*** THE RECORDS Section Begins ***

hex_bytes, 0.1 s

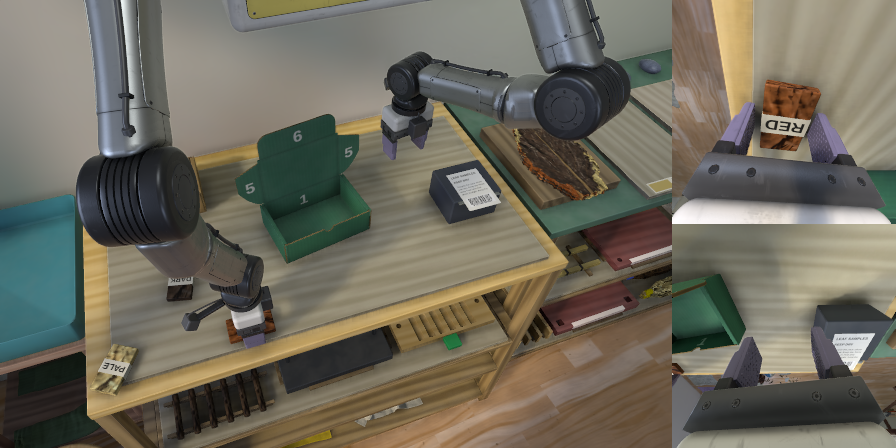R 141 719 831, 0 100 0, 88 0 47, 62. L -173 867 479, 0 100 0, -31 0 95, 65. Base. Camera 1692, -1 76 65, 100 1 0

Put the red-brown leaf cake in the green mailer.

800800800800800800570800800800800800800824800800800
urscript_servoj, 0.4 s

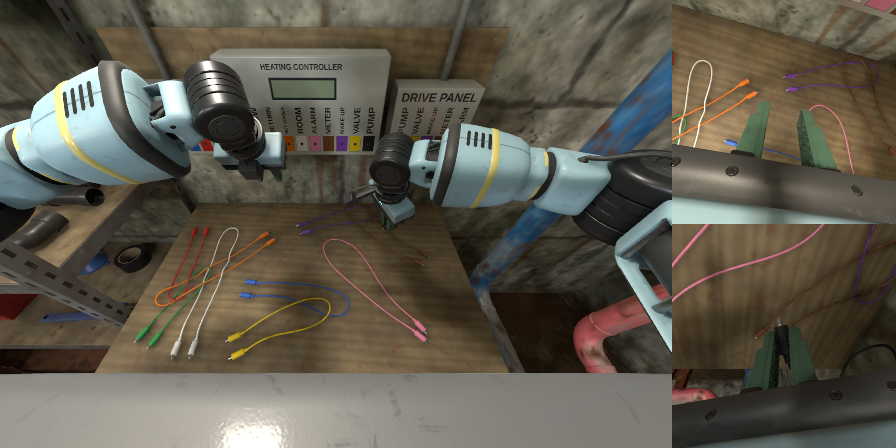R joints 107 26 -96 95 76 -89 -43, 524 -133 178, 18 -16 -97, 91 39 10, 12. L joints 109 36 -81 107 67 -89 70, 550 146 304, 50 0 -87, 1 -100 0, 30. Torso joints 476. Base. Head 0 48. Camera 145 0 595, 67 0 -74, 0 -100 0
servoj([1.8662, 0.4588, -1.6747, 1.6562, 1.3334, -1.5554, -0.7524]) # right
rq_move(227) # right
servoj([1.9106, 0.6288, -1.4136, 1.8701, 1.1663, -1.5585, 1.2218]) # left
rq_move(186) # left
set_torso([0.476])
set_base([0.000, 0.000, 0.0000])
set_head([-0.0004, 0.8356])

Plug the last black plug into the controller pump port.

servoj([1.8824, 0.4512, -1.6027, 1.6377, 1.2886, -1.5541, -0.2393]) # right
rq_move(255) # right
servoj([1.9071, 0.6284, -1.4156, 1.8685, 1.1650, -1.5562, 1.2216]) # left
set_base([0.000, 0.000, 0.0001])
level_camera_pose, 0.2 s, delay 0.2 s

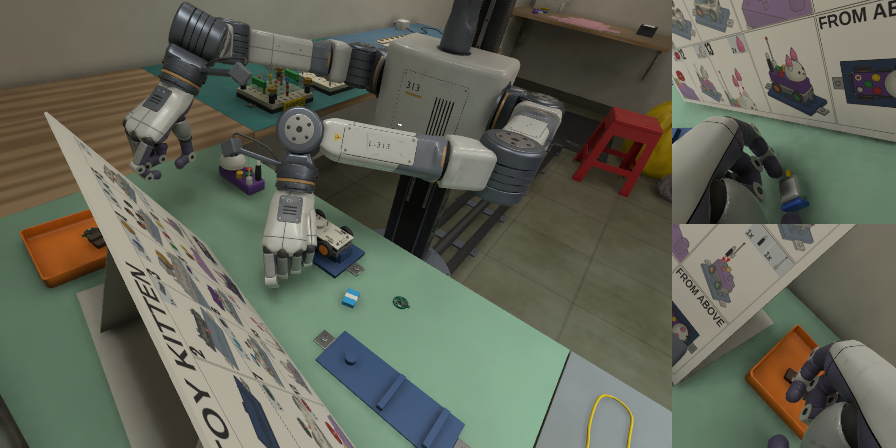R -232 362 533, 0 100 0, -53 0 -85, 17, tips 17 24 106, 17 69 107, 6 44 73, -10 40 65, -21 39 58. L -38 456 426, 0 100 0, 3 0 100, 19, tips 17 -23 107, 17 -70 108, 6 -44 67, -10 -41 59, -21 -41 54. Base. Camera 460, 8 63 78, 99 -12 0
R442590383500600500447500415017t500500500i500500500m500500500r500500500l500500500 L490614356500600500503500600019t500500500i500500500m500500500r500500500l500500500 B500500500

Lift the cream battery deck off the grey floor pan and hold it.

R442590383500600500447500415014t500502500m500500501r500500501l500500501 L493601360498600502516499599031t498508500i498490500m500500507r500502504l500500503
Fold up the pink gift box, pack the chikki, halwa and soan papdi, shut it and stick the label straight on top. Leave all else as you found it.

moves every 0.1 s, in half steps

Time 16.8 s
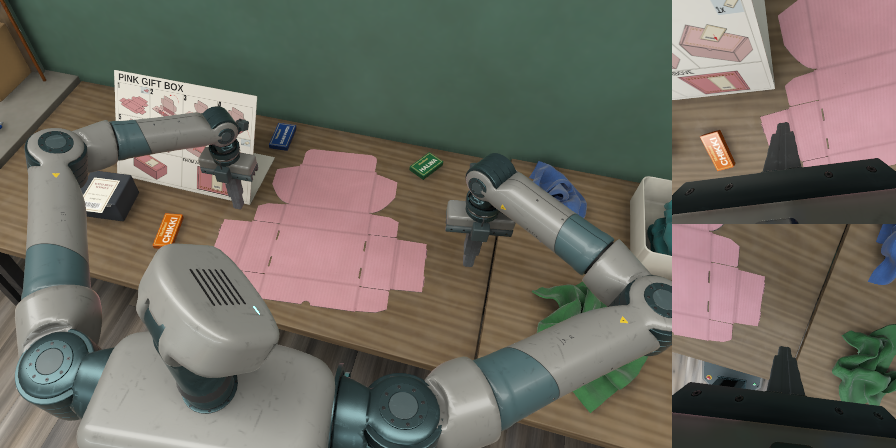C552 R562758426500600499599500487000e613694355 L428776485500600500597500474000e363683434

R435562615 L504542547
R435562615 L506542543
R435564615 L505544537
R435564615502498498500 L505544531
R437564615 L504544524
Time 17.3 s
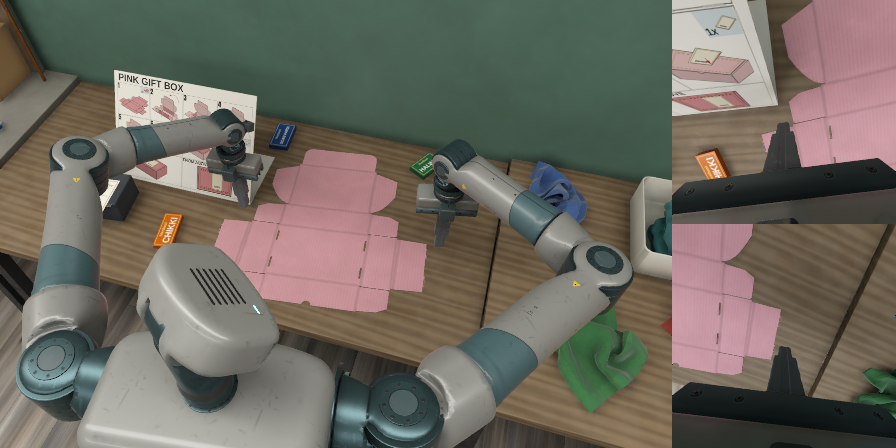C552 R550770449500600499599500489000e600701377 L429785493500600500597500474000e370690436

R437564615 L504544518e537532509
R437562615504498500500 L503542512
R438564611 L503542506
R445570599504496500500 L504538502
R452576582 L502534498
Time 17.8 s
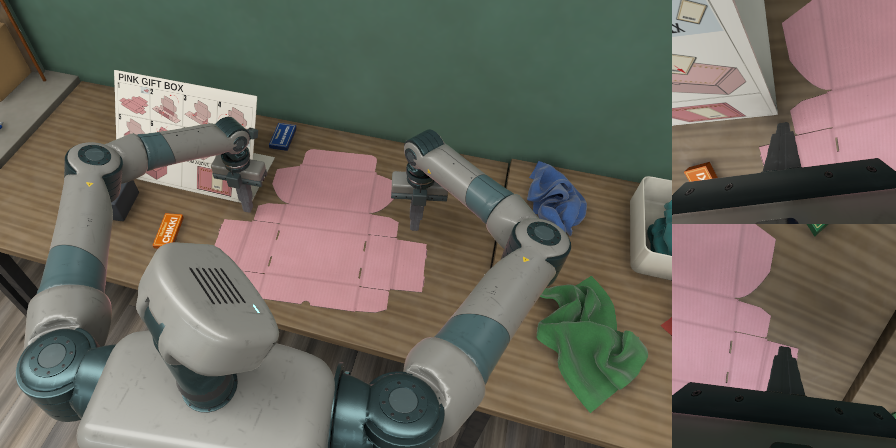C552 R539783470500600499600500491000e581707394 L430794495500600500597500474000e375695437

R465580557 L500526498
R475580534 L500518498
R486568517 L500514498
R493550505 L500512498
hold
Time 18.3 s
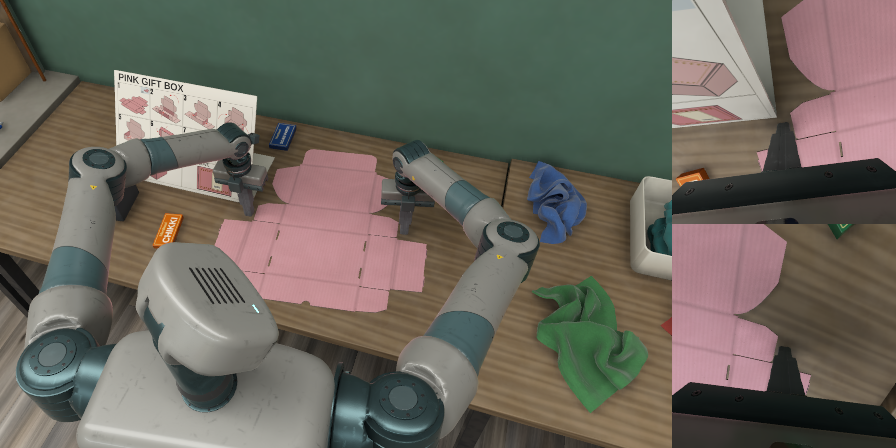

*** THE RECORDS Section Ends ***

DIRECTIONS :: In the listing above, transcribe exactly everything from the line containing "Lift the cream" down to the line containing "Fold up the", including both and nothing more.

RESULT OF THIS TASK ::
Lift the cream battery deck off the grey floor pan and hold it.

R442590383500600500447500415014t500502500m500500501r500500501l500500501 L493601360498600502516499599031t498508500i498490500m500500507r500502504l500500503
Fold up the pink gift box, pack the chikki, halwa and soan papdi, shut it and stick the label straight on top. Leave all else as you found it.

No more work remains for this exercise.